Still, other insiders said don’t count out impromptu or under-the-radar bashes to be happening after the show, either at hotels, restaurants and rooftops near the Emmys, which are being held on L.A. Live’s outdoor event deck.
About those TV Academy events, the organization feted commercial, interactive media and motion & title design nominees on Sept. 9 and casting nominees on Sept. 10 ahead of the Creative Arts Emmy celebrations. On Sept. 14, it will open up its Lankershim headquarters in North Hollywood for a party to toast programs and writing nominees. Friday night will see nominated actors like Anthony Anderson, Kathryn Hahn, Billy Porter, Mj Rodriguez, Cecily Strong, Jeremy Swift, Juno Temple, Hannah Waddingham, Bowen Yang, and others, celebrate at the Academy’s Performers reception. The org’s viewing event set for Sept. 19 will feature a cocktail hour followed by a buffet dinner and telecast viewing with proof of vaccination required for entry. That event is sponsored by People, Fiji Water, Franciacorta, Ketel One, Sterling Vineyards and United Airlines.
Karen Wood and her Backstage Creations will be on site on the L.A. Live campus for the Giving Suite, a backstage gifting and giving lounge for presenters and nominees that will feature luxury gifts. There, participants will have a chance to autograph select items that will then be auctioned off in support of the TV Academy Foundation.

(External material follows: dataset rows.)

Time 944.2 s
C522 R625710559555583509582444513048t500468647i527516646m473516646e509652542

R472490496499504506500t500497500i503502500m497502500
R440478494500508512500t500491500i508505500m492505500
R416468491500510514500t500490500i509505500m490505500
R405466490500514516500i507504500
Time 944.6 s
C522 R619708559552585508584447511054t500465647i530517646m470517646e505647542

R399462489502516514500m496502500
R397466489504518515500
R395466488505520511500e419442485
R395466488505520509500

Like the party scene, the gifting scene will be muted but not entirely off the calendar. Doris Bergman is hosting an 11th annual luxury lounge and luncheon at West Hollywood’s La Boheme on Sept. 16 that will raise funds for Wednesday’s Child. Per the announcement, it will be an intimate, outdoor event. Also on Sept. 16, the Secret Room Events Style Lounge will take over the Petersen Automotive Museum rooftop for a “pre-red carpet” style lounge with more than 50 items in each gift bag, served alongside Rasta Rita margaritas and Double Zero pizzas.

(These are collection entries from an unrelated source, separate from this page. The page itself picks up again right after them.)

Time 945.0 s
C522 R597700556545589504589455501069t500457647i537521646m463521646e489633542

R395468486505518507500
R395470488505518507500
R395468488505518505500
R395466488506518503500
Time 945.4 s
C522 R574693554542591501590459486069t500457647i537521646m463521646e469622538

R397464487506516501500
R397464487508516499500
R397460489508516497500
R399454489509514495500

Debbie Durkin presents her ExoLuxe COVID-19 safe “walk-thru-concept, “Endless Summer Festival,” at the Beverly Hilton’s Wilshire Garden on Sept. 17. The luxury lounge experience is set to host nominees, Olympic stars, directors, producers, influencers and other VIPs at the 15th annual soiree.
Gifting veteran Nathalie Dubois will mount another DPA Luxury Lounge at the Luxe Sunset Boulevard Hotel on Sept. 17-18. Dubois hosted a similar outdoor and COVID-19 safe event earlier in the year ahead of the Academy Awards that was a successful drive-up experience.